MR Spectroscopy Signal Quantification using Deep Learning
Recrutement: 
Recrutement en cours/passé: 
Recrutement en cours
Periode: 
2017

Scientific context

MR spectrocopy is a medical imaging technique allowing to determine the bio- chemical contents of brain tissue or other organs. From a 1D signal acquired on an MR scanner, the relative concentrations of a given set of metabolites are usually estimated using a nonlinear fit of a parameterized signal, based on a metabolite basis set, to the acquired signal [4, 3]. Deep learning is a machine learning technique widely recognized now for its success for the image recognition problem. It can also be used as an approximation method in accordance with the universal approximation theorem [5, 1, 2]. We will use this property to learn the nonlinear fit procedure: we will learn the function that, given an MR spectroscopic signal, return the relative concentrations.

Objectives

The objective of this internship is to present new solutions for the quantification of MR spectroscopic signals using recent development in machine learning. More specifically, we will use the deep learning frameworks to estimate the amplitude (i.e. the relative concentrations) of all the metabolite signals.

Keywords

deep learning, signal processing, MR spectroscopy, parameter estimation

Skills

Strong knowledge in at least one of the following fields is required:

  • Machine learning (deep learning)
  • Signal processing
  • Applied mathematics;

The available code is written in Matlab and Python.

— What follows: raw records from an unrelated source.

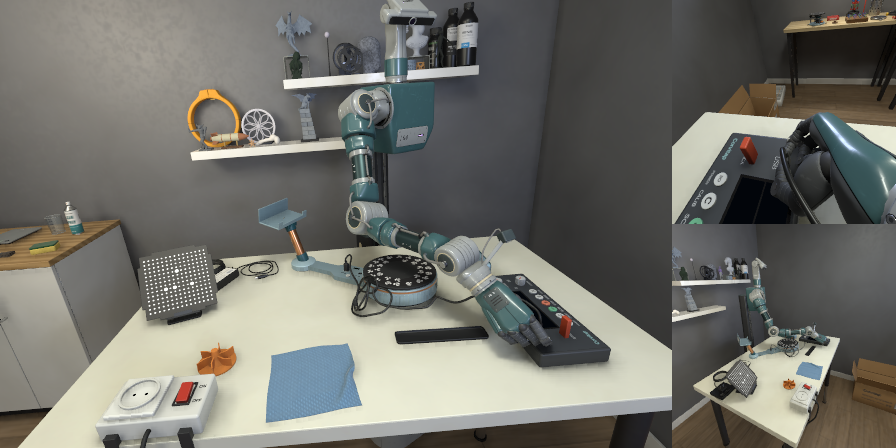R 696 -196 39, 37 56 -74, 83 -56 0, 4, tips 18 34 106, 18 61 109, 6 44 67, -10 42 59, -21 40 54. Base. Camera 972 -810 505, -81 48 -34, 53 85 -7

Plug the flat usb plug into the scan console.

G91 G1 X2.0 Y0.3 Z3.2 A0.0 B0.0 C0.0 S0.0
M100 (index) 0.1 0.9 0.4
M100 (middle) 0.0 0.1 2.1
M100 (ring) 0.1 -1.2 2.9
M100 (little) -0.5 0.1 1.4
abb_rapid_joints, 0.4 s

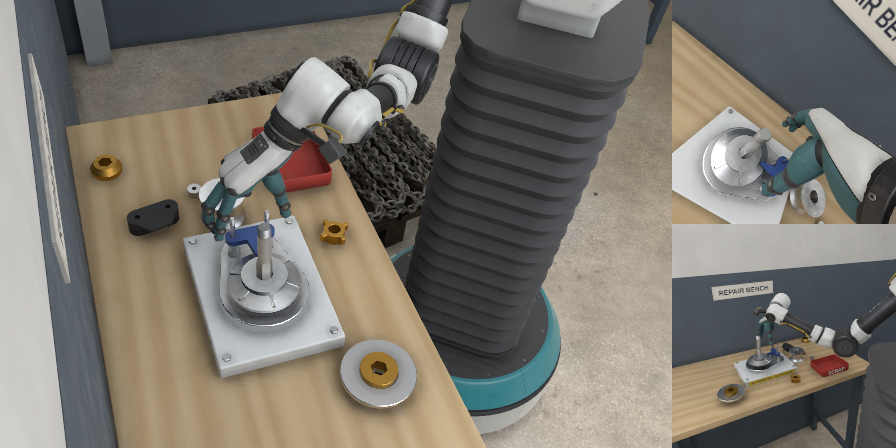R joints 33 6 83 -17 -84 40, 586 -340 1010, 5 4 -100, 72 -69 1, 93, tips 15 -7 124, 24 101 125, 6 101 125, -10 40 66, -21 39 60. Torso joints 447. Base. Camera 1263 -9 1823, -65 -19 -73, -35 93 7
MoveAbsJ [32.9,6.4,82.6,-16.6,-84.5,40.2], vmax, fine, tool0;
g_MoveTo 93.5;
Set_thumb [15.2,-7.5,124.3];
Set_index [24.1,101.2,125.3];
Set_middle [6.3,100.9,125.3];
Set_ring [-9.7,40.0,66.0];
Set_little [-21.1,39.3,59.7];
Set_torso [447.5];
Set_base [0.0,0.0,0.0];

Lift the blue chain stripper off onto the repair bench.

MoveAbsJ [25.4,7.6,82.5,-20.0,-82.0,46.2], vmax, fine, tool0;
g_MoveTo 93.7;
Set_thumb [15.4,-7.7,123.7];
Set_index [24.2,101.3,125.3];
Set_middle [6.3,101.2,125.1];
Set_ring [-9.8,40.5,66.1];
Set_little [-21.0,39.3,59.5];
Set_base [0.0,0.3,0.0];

The successful candidate is expected to be autonomous and show strong motivation and interest in multidisciplinary research (signal processing, machine learning and mr spectroscopy in a medical context).

Applications

Interested applicants are required to send a cover letter, CV and any other relevant documents (reference letter, recent transcripts of marks,...) to: michael.sdika[at]creatis. insa-lyon.fr and helene.ratiney[at]creatis.insa-lyon.fr.

Gratuity ≈ 500 e/mois.

References

[1] G Gybenko. Approximation by superposition of sigmoidal functions. Mathematics of Control,Sinals and Systems, 2(4):303–314, 1989.

[2] Kurt Hornik. Approximation capabilities of multilayer feedforward networks. Neural networks,4(2):251–257, 1991.

[3] H. Ratiney, M. J. Albers, H. Rabeson, and J. Kurhanewicz. Semi-parametric time-domain quantification of hr-mas data from prostate tissue. NMR in Biomedicine, 23(10), 12/2010 2010.

[4] H. Ratiney, M. Sdika, Y. Coenradie, S. Cavassila, D. van Ormondt, and D. Graveron-Demilly. Time-domain semi-parametric estimation based on a metabolite basis set. Nuclear Magnetic Resonance in Biomedicine, 18:1–13, 2005.

[5] Sho Sonoda and Noboru Murata. Neural network with unbounded activations is universal approximator. CoRR, abs/1505.03654, 2015.